Należy wspomnieć, że możliwe jest także wykonanie preparatów odciskowych ze zmian sączących, które następnie barwi się błękitem metylenowym lub metodą Wrighta–Giemzy, oraz że próbki pobrane ze starych zmian są trudne do oceny i często stwierdza się w nich mieszaną florę bakteryjną oraz zdegenerowane komórki zapalne.
Technika umożliwiająca stwierdzenie zakażenia Dermatophilus spp.:
- drobne fragmenty złuszczonego naskórka lub strupów umieszcza się w buteleczce i zalewa 1 ml wody destylowanej, a następnie inkubuje z luźno założoną nakrętką w temperaturze pokojowej przez 3-4 godziny
- pokrywkę usuwa się i buteleczkę umieszcza pod szklanym dzwonem, we wnętrzu którego uzyskuje się atmosferę zawierającą 20% CO2 przez zapalenie świeczki wewnątrz dzwonka
- po 15 minutach przenosi się 1 kroplę roztworu na agar z krwią i inkubuje w temperaturze 37°C przez 24-48 godzin w atmosferze zawierającej 20% CO2
- uzyskuje się wzrost licznych drobnych kolonii (zazwyczaj w czystej kulturze), w barwionych rozmazach z kolonii widoczne są typowe rozgałęzione struktury przypominające rulony monet.

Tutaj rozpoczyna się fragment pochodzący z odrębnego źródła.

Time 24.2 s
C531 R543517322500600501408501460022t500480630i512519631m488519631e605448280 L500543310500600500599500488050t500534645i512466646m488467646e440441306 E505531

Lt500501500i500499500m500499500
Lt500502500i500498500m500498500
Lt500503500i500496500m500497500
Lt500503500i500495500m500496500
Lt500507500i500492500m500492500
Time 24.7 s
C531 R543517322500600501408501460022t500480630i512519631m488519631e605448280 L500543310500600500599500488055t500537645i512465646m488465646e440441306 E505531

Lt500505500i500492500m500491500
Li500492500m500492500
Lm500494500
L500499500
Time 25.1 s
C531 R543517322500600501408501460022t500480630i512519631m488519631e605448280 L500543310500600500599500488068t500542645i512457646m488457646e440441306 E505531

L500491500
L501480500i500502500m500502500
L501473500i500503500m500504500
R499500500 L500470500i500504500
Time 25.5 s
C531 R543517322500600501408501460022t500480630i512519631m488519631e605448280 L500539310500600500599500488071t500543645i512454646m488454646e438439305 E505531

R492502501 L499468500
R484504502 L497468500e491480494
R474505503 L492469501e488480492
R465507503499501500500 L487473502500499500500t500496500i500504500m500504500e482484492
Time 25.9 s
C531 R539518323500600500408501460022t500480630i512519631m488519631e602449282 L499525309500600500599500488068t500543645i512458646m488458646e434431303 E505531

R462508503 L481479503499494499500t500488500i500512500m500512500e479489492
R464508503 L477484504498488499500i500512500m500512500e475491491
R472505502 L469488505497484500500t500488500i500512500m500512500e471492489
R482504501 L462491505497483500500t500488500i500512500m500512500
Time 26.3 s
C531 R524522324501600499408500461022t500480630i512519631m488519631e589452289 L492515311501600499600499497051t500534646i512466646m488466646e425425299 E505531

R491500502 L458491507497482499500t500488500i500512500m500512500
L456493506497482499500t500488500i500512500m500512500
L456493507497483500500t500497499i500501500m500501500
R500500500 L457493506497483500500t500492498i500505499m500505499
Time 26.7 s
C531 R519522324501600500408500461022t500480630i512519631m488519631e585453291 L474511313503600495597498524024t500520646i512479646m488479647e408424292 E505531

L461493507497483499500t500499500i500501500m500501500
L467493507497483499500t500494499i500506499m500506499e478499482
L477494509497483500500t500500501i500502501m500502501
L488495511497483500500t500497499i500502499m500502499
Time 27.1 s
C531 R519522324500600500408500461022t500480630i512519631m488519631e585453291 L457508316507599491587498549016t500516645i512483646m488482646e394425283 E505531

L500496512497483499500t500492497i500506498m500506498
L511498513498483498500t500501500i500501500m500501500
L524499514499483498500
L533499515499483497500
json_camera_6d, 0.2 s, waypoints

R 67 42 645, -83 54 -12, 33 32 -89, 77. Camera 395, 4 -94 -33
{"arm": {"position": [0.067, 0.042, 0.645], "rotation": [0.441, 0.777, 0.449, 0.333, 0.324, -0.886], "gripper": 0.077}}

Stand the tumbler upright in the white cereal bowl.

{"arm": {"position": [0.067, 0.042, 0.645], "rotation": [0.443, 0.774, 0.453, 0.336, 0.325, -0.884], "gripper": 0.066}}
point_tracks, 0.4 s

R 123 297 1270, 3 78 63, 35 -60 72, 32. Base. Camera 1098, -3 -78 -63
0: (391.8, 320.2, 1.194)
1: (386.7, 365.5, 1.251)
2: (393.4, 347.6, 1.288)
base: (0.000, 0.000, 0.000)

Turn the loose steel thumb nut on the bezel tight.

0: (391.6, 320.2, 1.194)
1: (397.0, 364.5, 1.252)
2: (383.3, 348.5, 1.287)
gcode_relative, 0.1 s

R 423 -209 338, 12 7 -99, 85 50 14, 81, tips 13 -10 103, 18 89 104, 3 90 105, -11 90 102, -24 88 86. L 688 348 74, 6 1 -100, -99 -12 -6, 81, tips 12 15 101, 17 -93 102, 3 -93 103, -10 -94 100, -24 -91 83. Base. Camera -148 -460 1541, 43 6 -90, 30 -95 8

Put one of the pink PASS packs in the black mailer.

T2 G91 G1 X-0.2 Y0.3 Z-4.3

Próbki do badania histologicznego
W celu pobrania próbek do badania histopatologicznego konieczne jest wykonanie biopsji (ryc. 8 i 9), której wartości diagnostycznej nie należy jednak przeceniać. Wiele różnych zaburzeń chorobowych może powodować prawie identyczne zmiany histopatologiczne. Powoduje to, że patolodzy często nie mogą ustalić jednoznacznego rozpoznania. Nie jest rozsądne oczekiwanie, że patolog będzie w stanie pomóc w każdym przypadku. Największe szanse powodzenia istnieją, gdy histopatolog ma do dyspozycji dokładny wywiad, szczegółowy opis kliniczny oraz starannie wybrane wycinki skóry dotkniętej procesem chorobowym. Próbki skóry w warunkach prawidłowych są pobierane w celu ustalenia jednoznacznego rozpoznania, stwierdzenia określonych zmian klinicznych, monitorowania przebiegu choroby oraz potwierdzenia doszczętności usunięcia zmian nowotworowych.